Hi there, I’m making progress with my migration from a very large Drupal forum. I repurposed the import_private_messages
function from the Discuz importer script, which was the closest to working with the weird Drupal database schema. It’s currently crunching through over 1.5M private messages, but it hit an error (that I already worked around) and when I restarted the importer script it started at the beginning again. It’s running 3-4x faster now until it reaches the point where it failed before, but it’s definitely not picking up at the last batch offset value like the script does when importing public posts. Can anybody notice anything wrong with my script that’s preventing the recovery from working?

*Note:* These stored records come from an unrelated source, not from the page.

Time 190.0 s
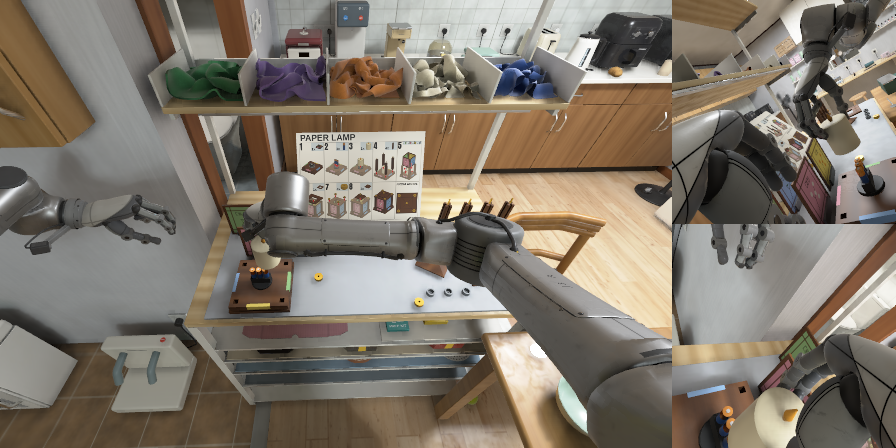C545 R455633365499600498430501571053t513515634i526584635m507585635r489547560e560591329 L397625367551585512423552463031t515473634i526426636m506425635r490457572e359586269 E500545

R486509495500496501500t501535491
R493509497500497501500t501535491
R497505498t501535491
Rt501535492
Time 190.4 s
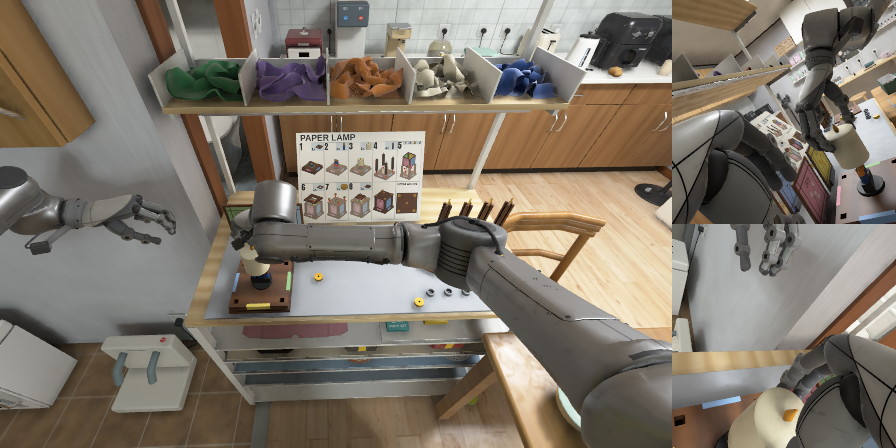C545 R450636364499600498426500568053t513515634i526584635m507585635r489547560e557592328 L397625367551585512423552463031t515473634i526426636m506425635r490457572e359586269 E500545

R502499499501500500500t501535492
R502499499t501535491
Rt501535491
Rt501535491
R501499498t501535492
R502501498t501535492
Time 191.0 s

def import_private_messages
puts '', 'creating private messages'
pm_indexes = 'pm_index'
pm_messages = 'pm_message'
total_count = mysql_query("SELECT count(*) count FROM #{pm_indexes}").first['count']
batches(BATCH_SIZE) do |offset|
results = mysql_query("
SELECT pi.mid id, thread_id, pi.recipient to_user_id, pi.deleted deleted, pm.author user_id, pm.subject subject, pm.body message, pm.format, pm.timestamp created_at FROM pm_index pi LEFT JOIN pm_message pm ON pi.mid=pm.mid WHERE deleted = 0
LIMIT #{BATCH_SIZE}
OFFSET #{offset};")
break if results.size < 1
# next if all_records_exist? :posts, results.map {|m| "pm:#{m['id']}"}
create_posts(results, total: total_count, offset: offset) do |m|
skip = false
mapped = {}
mapped[:id] = "pm:#{m['id']}"
mapped[:user_id] = user_id_from_imported_user_id(m['user_id']) || -1
mapped[:raw] = preprocess_raw(m['message'])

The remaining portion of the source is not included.